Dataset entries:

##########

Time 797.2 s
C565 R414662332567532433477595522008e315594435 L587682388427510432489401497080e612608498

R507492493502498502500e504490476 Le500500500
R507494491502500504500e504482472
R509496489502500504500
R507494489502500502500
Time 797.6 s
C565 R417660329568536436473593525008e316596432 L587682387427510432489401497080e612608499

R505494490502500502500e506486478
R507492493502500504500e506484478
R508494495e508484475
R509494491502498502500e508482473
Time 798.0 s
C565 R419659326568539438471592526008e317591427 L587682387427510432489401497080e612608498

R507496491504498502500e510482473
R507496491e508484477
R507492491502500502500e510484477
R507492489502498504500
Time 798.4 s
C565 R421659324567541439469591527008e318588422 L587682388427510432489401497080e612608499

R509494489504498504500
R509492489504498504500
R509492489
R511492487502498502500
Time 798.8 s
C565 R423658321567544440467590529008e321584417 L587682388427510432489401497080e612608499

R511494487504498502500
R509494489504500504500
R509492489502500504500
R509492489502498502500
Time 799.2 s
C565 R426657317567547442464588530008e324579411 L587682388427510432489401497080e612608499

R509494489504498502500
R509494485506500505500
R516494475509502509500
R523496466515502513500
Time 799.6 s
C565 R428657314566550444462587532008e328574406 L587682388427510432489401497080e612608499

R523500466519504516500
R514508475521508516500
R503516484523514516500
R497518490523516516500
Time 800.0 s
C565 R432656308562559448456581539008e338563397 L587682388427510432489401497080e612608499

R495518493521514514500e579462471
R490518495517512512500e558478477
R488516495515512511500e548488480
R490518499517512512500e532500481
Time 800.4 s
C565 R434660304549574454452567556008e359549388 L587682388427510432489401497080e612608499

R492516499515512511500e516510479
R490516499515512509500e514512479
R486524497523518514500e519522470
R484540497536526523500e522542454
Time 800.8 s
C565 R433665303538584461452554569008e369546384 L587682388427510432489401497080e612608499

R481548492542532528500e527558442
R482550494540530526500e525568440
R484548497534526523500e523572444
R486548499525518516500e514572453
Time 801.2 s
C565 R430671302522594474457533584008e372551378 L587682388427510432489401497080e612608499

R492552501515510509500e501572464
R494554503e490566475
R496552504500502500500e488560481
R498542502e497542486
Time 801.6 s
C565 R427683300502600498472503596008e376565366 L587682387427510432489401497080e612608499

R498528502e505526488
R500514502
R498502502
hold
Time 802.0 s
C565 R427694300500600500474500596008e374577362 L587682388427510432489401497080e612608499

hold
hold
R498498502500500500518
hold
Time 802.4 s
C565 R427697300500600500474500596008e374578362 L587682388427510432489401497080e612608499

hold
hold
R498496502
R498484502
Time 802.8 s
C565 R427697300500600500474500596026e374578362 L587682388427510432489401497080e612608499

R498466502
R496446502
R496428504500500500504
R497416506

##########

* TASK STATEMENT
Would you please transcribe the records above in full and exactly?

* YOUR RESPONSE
Time 797.2 s
C565 R414662332567532433477595522008e315594435 L587682388427510432489401497080e612608498

R507492493502498502500e504490476 Le500500500
R507494491502500504500e504482472
R509496489502500504500
R507494489502500502500
Time 797.6 s
C565 R417660329568536436473593525008e316596432 L587682387427510432489401497080e612608499

R505494490502500502500e506486478
R507492493502500504500e506484478
R508494495e508484475
R509494491502498502500e508482473
Time 798.0 s
C565 R419659326568539438471592526008e317591427 L587682387427510432489401497080e612608498

R507496491504498502500e510482473
R507496491e508484477
R507492491502500502500e510484477
R507492489502498504500
Time 798.4 s
C565 R421659324567541439469591527008e318588422 L587682388427510432489401497080e612608499

R509494489504498504500
R509492489504498504500
R509492489
R511492487502498502500
Time 798.8 s
C565 R423658321567544440467590529008e321584417 L587682388427510432489401497080e612608499

R511494487504498502500
R509494489504500504500
R509492489502500504500
R509492489502498502500
Time 799.2 s
C565 R426657317567547442464588530008e324579411 L587682388427510432489401497080e612608499

R509494489504498502500
R509494485506500505500
R516494475509502509500
R523496466515502513500
Time 799.6 s
C565 R428657314566550444462587532008e328574406 L587682388427510432489401497080e612608499

R523500466519504516500
R514508475521508516500
R503516484523514516500
R497518490523516516500
Time 800.0 s
C565 R432656308562559448456581539008e338563397 L587682388427510432489401497080e612608499

R495518493521514514500e579462471
R490518495517512512500e558478477
R488516495515512511500e548488480
R490518499517512512500e532500481
Time 800.4 s
C565 R434660304549574454452567556008e359549388 L587682388427510432489401497080e612608499

R492516499515512511500e516510479
R490516499515512509500e514512479
R486524497523518514500e519522470
R484540497536526523500e522542454
Time 800.8 s
C565 R433665303538584461452554569008e369546384 L587682388427510432489401497080e612608499

R481548492542532528500e527558442
R482550494540530526500e525568440
R484548497534526523500e523572444
R486548499525518516500e514572453
Time 801.2 s
C565 R430671302522594474457533584008e372551378 L587682388427510432489401497080e612608499

R492552501515510509500e501572464
R494554503e490566475
R496552504500502500500e488560481
R498542502e497542486
Time 801.6 s
C565 R427683300502600498472503596008e376565366 L587682387427510432489401497080e612608499

R498528502e505526488
R500514502
R498502502
hold
Time 802.0 s
C565 R427694300500600500474500596008e374577362 L587682388427510432489401497080e612608499

hold
hold
R498498502500500500518
hold
Time 802.4 s
C565 R427697300500600500474500596008e374578362 L587682388427510432489401497080e612608499

hold
hold
R498496502
R498484502
Time 802.8 s
C565 R427697300500600500474500596026e374578362 L587682388427510432489401497080e612608499

R498466502
R496446502
R496428504500500500504
R497416506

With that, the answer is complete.